They are transit points for the spread of disease as well as goods and
people. They are also markers of patterns of colonialism and development.
The capitals of most developing countries betray their colonial roots,
having ports as their capital and/or largest cities that today remain
the loci of virtually all post-colonial national administrative, educational,
and medical institutions. They are prime drivers of urban sprawl and slums
as well as economic growth.
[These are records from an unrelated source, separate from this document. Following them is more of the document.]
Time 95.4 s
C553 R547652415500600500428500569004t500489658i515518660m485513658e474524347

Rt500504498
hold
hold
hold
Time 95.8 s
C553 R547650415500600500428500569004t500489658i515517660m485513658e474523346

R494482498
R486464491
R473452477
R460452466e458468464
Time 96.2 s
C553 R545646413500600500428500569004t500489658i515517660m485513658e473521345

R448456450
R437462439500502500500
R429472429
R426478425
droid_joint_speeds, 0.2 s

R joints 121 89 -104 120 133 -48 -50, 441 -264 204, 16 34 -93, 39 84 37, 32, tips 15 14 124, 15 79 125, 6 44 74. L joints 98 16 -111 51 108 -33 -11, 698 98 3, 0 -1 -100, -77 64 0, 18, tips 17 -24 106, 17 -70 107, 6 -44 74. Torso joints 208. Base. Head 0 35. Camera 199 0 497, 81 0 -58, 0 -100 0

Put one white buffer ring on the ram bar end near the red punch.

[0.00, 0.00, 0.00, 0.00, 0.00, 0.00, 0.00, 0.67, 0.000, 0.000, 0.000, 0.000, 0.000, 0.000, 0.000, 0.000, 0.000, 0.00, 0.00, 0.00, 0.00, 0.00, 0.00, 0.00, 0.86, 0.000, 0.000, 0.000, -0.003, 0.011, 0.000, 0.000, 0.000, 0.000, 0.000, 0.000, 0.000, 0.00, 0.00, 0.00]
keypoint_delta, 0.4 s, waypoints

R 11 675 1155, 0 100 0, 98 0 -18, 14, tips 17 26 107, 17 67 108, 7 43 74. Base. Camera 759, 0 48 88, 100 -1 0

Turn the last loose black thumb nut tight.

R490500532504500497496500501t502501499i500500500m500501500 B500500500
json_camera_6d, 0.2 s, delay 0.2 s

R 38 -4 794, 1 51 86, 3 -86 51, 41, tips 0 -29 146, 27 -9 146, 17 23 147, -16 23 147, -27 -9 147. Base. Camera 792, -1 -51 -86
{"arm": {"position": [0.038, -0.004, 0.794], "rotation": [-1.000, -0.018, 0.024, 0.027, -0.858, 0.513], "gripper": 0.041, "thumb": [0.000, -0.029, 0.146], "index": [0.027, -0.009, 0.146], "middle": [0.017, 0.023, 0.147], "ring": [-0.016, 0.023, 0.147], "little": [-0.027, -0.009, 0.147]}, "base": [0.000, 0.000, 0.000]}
Yet, the tolerant, permissive and multicultural
atmosphere of port cities in developing as well as developed societies
also make them rich centers of world culture, from break-dancing in Douala
to high rise living in Singapore and Shanghai, to the literature generated
by Alexandria (Lawrence Durrell's The Alexandria Quartet), Mumbai
(Salman Rushdi's Satanic Verses, Manil Suri's The Death of Vishnu)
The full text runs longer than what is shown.